A contrarian velocity: "Today, the belief is that you have to be fast and be responsible. We believe something different: we want to move fast through responsibility," noted Ramasamy. "You build trust and adoption in the organization by being explicit about what responsibility means within your company, and then you build that into the execution velocity."
Dignity and DNA: For Ramasamy, responsible AI is ultimately a human question. When responsibility is embedded into how an organization operates, it shapes behavior, builds confidence, and gives teams permission to engage rather than hesitate. "I believe it’s more about how AI will enhance human dignity, creativity, and help grow character. You move fast through responsibility if you make that part of your core operating DNA."

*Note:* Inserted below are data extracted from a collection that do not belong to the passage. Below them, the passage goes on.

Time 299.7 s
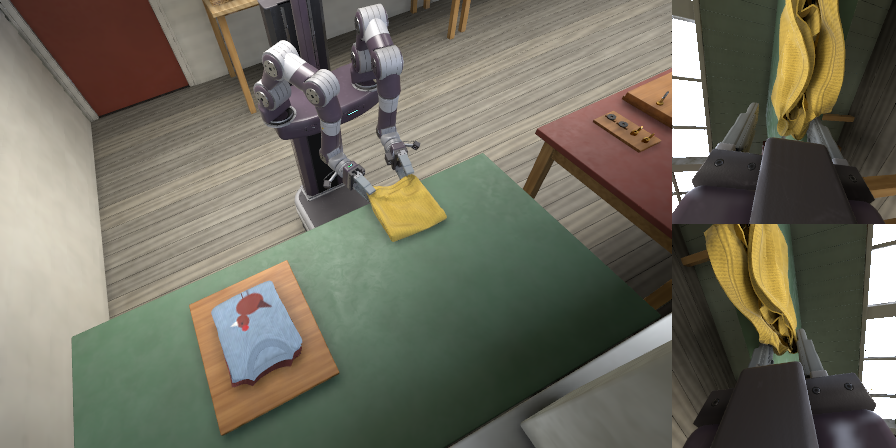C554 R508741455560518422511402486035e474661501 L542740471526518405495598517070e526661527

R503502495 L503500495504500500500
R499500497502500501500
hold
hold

The force multiplier: He said that this level of transparency needs to be driven from the top, with executive leadership working to galvanize the entire organization around clear, shared outcomes. For an organization to have credibility, it must first embody these principles internally before offering them to the market. "That level of responsibility and transparency builds a lot of trust because people start seeing the discipline behind the speed," he explained. "That trust becomes the force multiplier. If you just do it for show, people are going to see right through it."

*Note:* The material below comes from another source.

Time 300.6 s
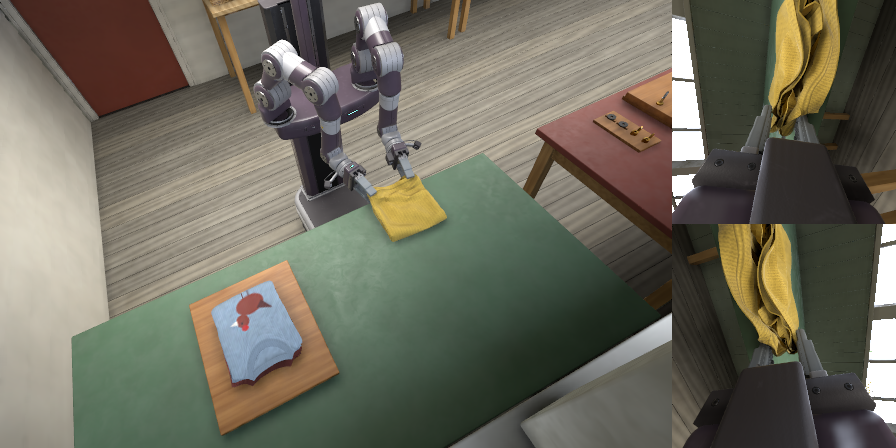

Ramasamy defined the modern CIO's role as owning the organizational intelligence required to make an AI-driven organization effective. "The role of a CIO is no longer just about optimizing technical platforms," he said. "The key to enabling a large organization to succeed is engineering human understanding at scale." While technical components are important, he cautioned that a clear line of separation will emerge, distinguishing leaders who prioritize context from those who focus on infrastructure.
The art of the possible: The goal is to amplify human potential. "We are here to make our associates better, improve their skill sets, and remove any fear they might have by showing them the art of the possible. Ultimately, the role of technology is to improve human potential, and the faster leaders get it, the easier that becomes."
Advantage that lasts: That conviction, he said, will ultimately determine which leaders turn AI into durable advantage. "The successful leaders who get that piece, will clearly stand out in the next decade. That level of comprehension, that ability to manage change, the ability to manage intelligence and context, and then build that conviction within the organization will create lasting competitive advantage."
He framed the choice as one of inclusion versus imposition. Leaders who involve the organization from the start create shared ownership, trust, and momentum, while those who build in isolation struggle to earn adoption after the fact. "It’s the difference between bringing the organization together to be part of the solution from day one, versus building something in isolation and simply telling people, 'Now you will use it,'" he concluded. "You want the organization to buy in and be part of the journey."